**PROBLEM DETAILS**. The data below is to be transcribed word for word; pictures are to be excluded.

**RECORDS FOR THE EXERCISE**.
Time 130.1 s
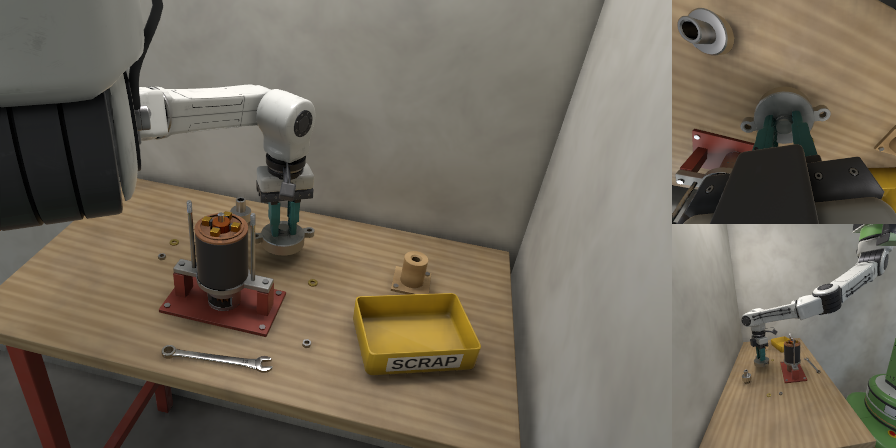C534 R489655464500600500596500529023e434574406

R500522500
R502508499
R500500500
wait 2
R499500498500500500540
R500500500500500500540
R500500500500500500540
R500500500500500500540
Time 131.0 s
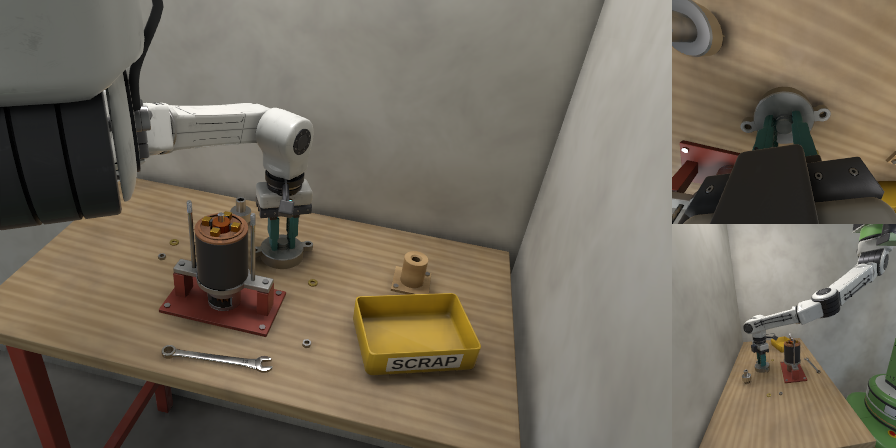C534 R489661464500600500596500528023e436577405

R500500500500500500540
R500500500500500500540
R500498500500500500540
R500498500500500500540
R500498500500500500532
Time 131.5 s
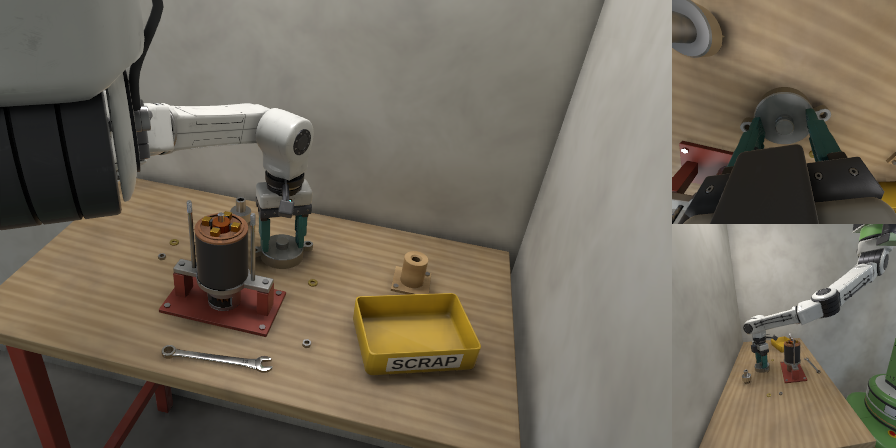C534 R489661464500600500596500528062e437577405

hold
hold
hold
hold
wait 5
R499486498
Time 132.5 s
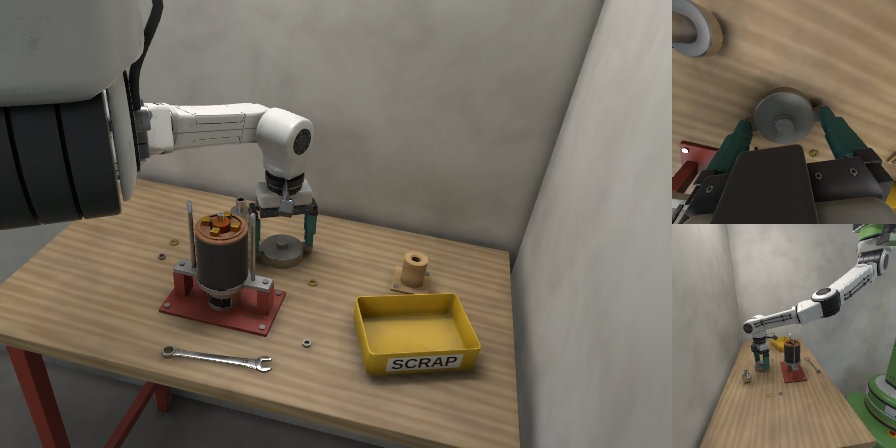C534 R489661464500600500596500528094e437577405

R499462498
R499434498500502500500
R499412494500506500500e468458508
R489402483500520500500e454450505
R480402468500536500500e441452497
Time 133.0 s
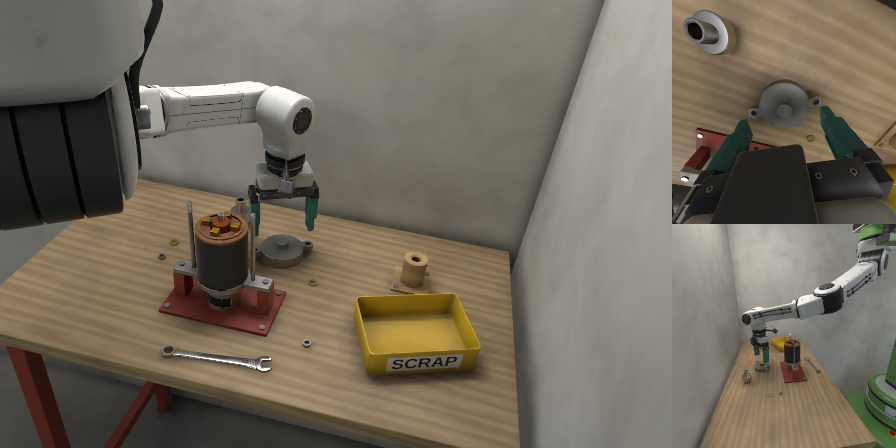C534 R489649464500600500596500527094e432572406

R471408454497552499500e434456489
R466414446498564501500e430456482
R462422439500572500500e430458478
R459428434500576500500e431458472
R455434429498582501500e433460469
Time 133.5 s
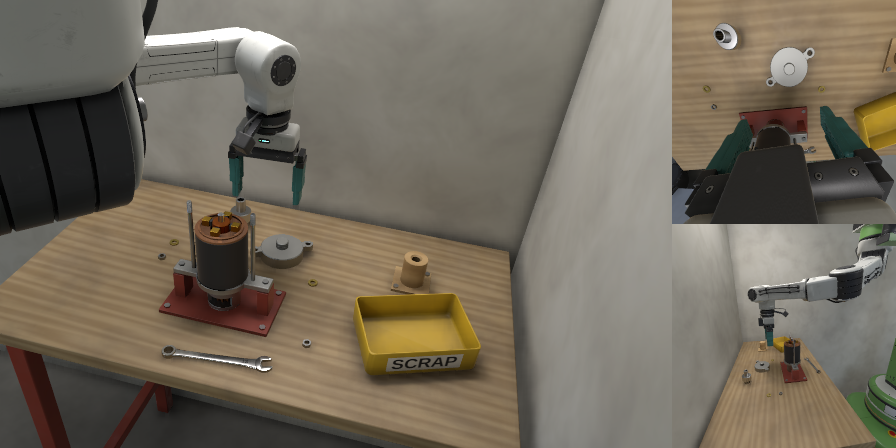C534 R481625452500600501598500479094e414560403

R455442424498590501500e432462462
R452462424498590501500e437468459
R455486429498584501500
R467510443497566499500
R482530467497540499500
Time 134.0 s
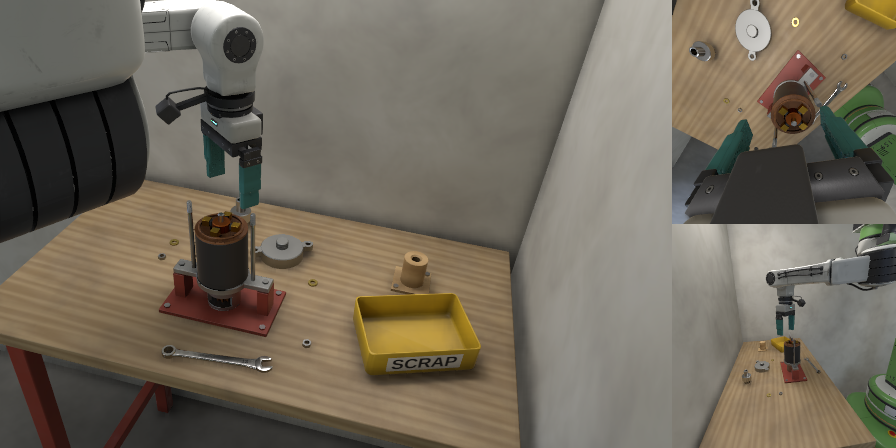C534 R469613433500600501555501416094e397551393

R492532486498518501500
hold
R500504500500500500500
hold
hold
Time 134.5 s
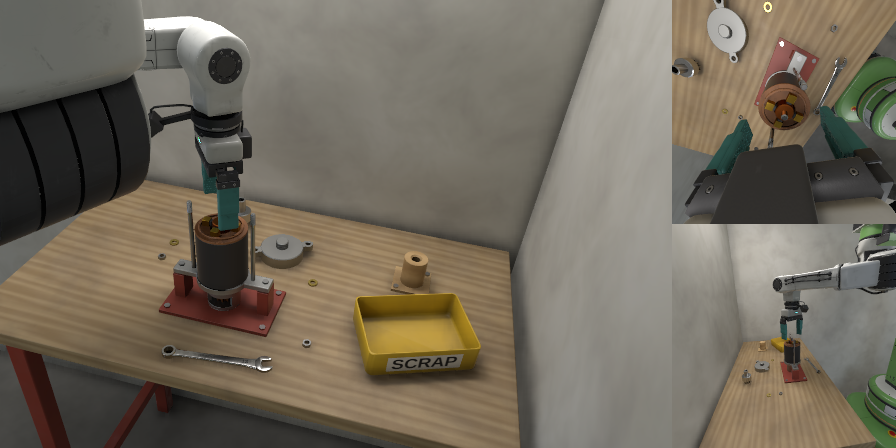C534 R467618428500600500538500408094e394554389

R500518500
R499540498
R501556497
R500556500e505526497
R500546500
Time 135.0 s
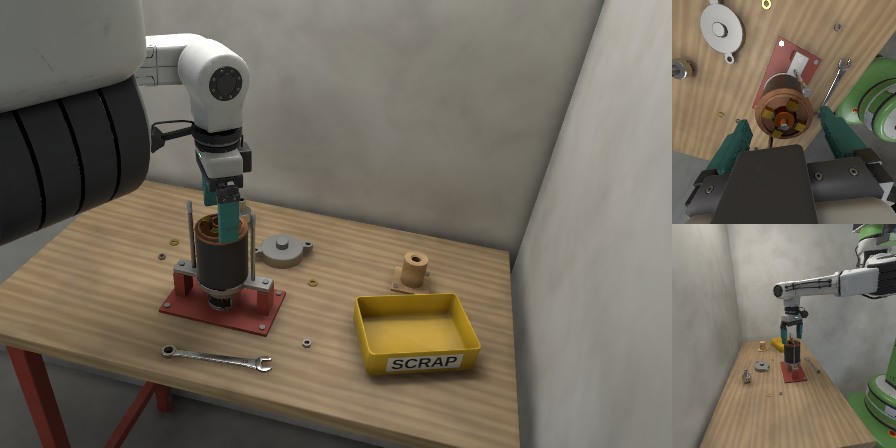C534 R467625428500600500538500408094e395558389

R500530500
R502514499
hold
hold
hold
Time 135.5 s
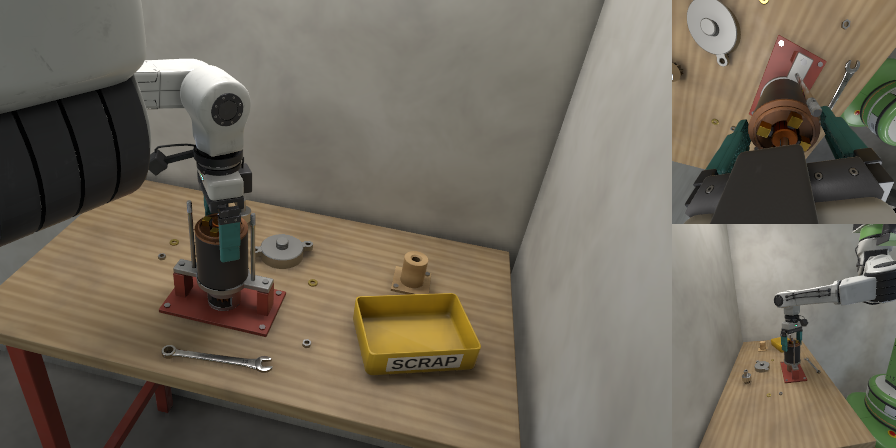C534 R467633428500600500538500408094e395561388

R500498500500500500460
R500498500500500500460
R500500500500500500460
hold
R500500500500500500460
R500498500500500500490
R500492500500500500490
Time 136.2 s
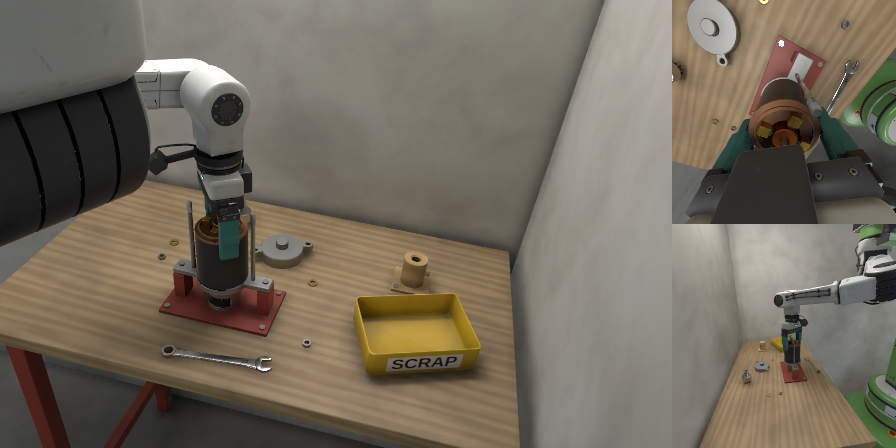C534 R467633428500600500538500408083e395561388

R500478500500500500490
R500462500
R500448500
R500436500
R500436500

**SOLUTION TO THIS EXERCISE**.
Time 130.1 s
C534 R489655464500600500596500529023e434574406

R500522500
R502508499
R500500500
wait 2
R499500498500500500540
R500500500500500500540
R500500500500500500540
R500500500500500500540
Time 131.0 s
C534 R489661464500600500596500528023e436577405

R500500500500500500540
R500500500500500500540
R500498500500500500540
R500498500500500500540
R500498500500500500532
Time 131.5 s
C534 R489661464500600500596500528062e437577405

hold
hold
hold
hold
wait 5
R499486498
Time 132.5 s
C534 R489661464500600500596500528094e437577405

R499462498
R499434498500502500500
R499412494500506500500e468458508
R489402483500520500500e454450505
R480402468500536500500e441452497
Time 133.0 s
C534 R489649464500600500596500527094e432572406

R471408454497552499500e434456489
R466414446498564501500e430456482
R462422439500572500500e430458478
R459428434500576500500e431458472
R455434429498582501500e433460469
Time 133.5 s
C534 R481625452500600501598500479094e414560403

R455442424498590501500e432462462
R452462424498590501500e437468459
R455486429498584501500
R467510443497566499500
R482530467497540499500
Time 134.0 s
C534 R469613433500600501555501416094e397551393

R492532486498518501500
hold
R500504500500500500500
hold
hold
Time 134.5 s
C534 R467618428500600500538500408094e394554389

R500518500
R499540498
R501556497
R500556500e505526497
R500546500
Time 135.0 s
C534 R467625428500600500538500408094e395558389

R500530500
R502514499
hold
hold
hold
Time 135.5 s
C534 R467633428500600500538500408094e395561388

R500498500500500500460
R500498500500500500460
R500500500500500500460
hold
R500500500500500500460
R500498500500500500490
R500492500500500500490
Time 136.2 s
C534 R467633428500600500538500408083e395561388

R500478500500500500490
R500462500
R500448500
R500436500
R500436500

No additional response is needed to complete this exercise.